Wednesday, September 9, 2009

Fisking Christie Blachford

So the Globe and Mail, Canada’s National Newspaper, has an opinion piece on its front page by Christie Blachford, extolling the virtues of the reporter who was kidnapped and freed in Afghanistan

Lovely.

By that standard - I’m just starting in on the ironies - Christie should be a big fan of Robert Fisk, not mentioned in her elegy for journalistic honesty, a guy who was in the Shatila and Sabra refugee camp just after the massacre by Phalangist forces in 1982,who was at the front lines in the Iran-Iraq war, who was in Qana just after the UN post had been shelled by Israelis, documented by Frederick von Kappen, who was in Baghdad on the eve of the 2003 invasion, reporting the details of cruise missiles that killed Iraqi civilians, and was in Afghanistan to interview Osama bin Laden without the need for interpreters – “terps” in Christies’s cool laconic journalist jargon – because he speaks the fucking language.

What’s missing here is simple honesty – journalistic intellectual integrity – which somehow gets lost in the purple prose Christie uses for crime reporting.
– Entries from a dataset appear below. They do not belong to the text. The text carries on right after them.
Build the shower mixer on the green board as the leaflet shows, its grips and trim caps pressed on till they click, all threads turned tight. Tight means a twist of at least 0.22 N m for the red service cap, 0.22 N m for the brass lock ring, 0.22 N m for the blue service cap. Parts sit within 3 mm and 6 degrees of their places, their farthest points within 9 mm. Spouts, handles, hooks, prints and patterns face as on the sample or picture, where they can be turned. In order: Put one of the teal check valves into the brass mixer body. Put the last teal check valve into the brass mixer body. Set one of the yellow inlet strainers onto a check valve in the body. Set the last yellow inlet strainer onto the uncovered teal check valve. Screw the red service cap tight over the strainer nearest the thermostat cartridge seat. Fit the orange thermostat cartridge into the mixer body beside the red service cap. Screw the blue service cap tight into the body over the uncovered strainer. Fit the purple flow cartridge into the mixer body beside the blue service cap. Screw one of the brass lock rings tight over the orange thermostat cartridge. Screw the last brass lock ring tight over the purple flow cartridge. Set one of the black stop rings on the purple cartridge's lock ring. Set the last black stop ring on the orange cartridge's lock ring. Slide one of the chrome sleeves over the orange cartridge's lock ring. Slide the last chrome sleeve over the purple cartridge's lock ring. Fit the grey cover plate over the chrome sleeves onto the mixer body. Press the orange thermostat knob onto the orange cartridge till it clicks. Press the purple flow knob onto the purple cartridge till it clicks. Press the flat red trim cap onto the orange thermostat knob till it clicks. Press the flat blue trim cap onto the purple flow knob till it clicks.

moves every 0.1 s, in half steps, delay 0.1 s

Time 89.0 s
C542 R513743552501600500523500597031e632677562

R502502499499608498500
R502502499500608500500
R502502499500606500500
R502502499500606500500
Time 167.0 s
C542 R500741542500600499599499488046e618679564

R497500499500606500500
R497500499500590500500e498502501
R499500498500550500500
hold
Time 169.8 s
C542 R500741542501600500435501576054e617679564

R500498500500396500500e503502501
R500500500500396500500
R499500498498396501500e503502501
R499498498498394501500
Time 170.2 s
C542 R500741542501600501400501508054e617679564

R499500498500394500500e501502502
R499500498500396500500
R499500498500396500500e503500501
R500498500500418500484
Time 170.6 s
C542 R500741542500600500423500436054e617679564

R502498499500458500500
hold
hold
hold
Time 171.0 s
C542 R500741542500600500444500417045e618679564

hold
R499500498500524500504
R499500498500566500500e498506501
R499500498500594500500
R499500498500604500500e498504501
If somebody was interested in the civilian casualties caused by NATO shelling, they’d go back to the previously documented hit on May 4, 2009:

 “While this investigation assesses approximately 26 civilian casualties based on information from various sources and on new graves in the Gerani area in early May, no one will ever be able conclusively to determine the number of civilian casualties that occurred on Mary 4, 2009.  This investigation does not discount the possibility that more than 26 civilians were killed in this engagement.  Additionally, the investigative tam notes that the report by the Afghan Independent Human Rights Commission, published on May 26, 2009, represents a balanced, thorough investigation into the incident, citing as many as 86 civilian casualties, with appropriate lessons learned for all involved in the fighting on May 4th – U.S. Afghan, and Taliban.”

That report concluded that as many as 86 civilians had been killed.  There has been no follow-up.

If somebody wanted to back out into the field, using methodology developed during the investigations by the South African Truth and Reconciliation Commission, there would be truth enough for journalists without risking their lives for “eyes on the ground”. What we really need is “eyes on history”, a perspective noticeably lacking in Christie Blachford’s approach to reality in Afghanistan,and ISAF's approach to Farah, which is to pretend it didn't happen.

What we need particularly is somebody in Brussels asking hard questions of NATO and its fractious dishonest members, questions like:

1. What risk does Afghanistan pose to NATO?

2. Why is NATO?

3. Why can’t NATO’s discussions about Afghanistan occur in “open court”?